A compelling age-gap drama.

I'm a big fan of age-gap noona romances, so I was excited to watch this drama. After now completing it, I would say that I found it an enjoyable but flawed drama. In my judgement, it deserves a higher MDL score than what it currently has (7.8), but it certainly isn't the masterpiece that some reviewers suggest that it is.
I found the story to be quite compelling and I really wanted to know where it was heading. I found the character of Ogawa Manami to be entirely believable, but the character of Takamori Taiga less so. Some of the support characters were just walking stereotypes - especially Manami's father (the evil mysoginistic psychologically abusive parent) and her fiancé (the cheating manipulative scheming controlling partner). The later transitions of these two characters from pieces of shit to supportive, upstanding citizens was far too sudden and consequently not really believable. Also, neither of them "earned" their redemptions - they just decided to stop being evil. For some reason, writers struggle to write compelling and emotionally rewarding redemption arcs for characters, which is a shame.

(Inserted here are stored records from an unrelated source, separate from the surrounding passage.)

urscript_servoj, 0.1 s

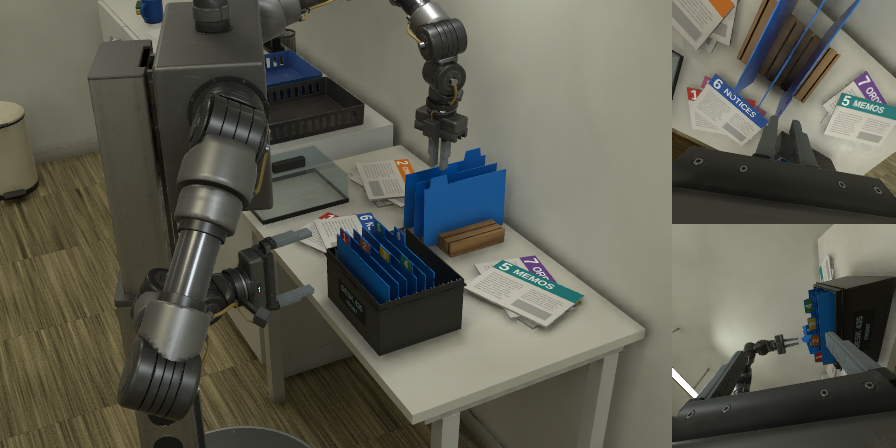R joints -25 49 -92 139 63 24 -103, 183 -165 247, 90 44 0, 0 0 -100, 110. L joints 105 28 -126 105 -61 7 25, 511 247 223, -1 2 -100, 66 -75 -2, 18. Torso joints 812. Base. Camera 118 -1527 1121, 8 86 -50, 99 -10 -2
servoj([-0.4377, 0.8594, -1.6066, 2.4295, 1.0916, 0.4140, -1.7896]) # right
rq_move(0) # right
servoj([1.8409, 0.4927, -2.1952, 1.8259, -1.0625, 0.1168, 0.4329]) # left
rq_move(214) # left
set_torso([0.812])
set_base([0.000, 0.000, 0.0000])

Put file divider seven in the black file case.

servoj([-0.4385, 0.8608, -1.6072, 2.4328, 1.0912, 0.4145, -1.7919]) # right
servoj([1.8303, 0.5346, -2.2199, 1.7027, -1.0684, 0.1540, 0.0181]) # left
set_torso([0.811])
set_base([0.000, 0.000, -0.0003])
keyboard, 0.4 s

The production was generally of a high standard, but the editing was weird. At times it seemed like random scenes were just shown one after the other, separated by an annoyingly long blackscreen trying to soften the jarring caused by the editing decisions.

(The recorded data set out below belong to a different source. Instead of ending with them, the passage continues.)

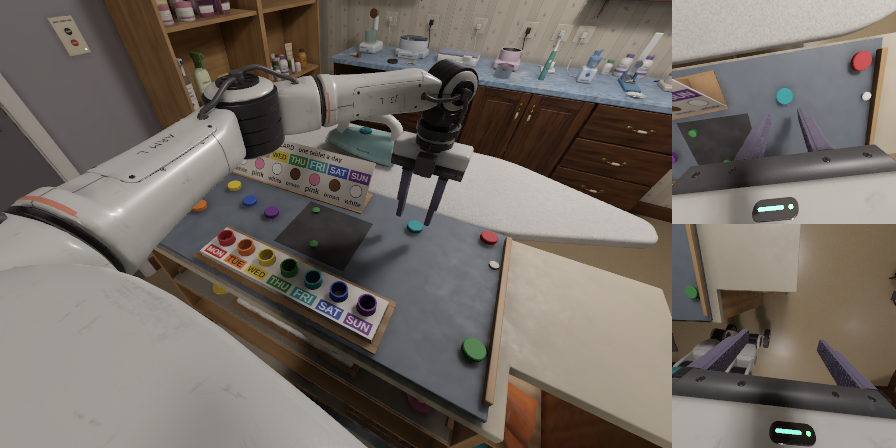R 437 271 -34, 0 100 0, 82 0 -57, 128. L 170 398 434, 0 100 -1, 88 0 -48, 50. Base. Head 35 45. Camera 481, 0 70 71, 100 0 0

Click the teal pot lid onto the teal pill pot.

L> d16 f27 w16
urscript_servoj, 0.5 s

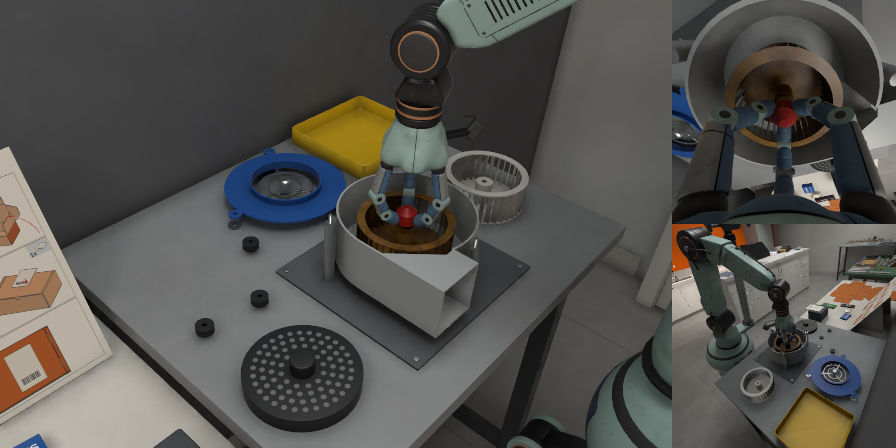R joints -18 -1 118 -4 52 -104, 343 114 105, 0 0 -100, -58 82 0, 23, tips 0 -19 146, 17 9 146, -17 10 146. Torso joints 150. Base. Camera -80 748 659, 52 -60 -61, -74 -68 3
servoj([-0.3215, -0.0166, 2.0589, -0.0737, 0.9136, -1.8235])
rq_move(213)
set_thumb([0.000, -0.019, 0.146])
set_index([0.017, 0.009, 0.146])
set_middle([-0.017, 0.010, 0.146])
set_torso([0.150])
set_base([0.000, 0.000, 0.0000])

One thing that Japanese dramas often get wrong in my opinion is the balance between angst and feel good moments, and this drama suffered from that imbalance. Too much angst, and too few happy, feel-good moments for my taste.

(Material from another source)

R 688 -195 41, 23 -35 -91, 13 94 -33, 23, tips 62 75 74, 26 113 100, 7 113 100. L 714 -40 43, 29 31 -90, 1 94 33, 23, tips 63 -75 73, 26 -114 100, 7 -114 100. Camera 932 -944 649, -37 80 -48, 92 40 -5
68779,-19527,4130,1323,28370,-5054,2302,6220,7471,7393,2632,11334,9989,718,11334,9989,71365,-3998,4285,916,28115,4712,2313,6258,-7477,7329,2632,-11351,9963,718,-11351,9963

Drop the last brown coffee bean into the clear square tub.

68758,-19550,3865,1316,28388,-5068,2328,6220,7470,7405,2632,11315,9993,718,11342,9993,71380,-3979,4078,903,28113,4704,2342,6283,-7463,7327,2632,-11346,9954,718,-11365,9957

The ending was much less satisying that it could have been. It seemed rushed, and it was disappointing that the writers chose to have Taiga regress so much after we watched such character growth from him. After watching him physically throw Manami out of his room, my advice to her is to leave him. He's immature and volatile. He's also indifferent to her feelings, something that she should be warey of after seeing her sexist father belittle and ignore her mother for years. I love Noona romances, but I NEED the younger male to have (or develop) the maturity to deserve to be with the older woman. In my judgement, Taiga didn't do this and unless he grows up a LOT and quickly, their relationship has little chance of lasting.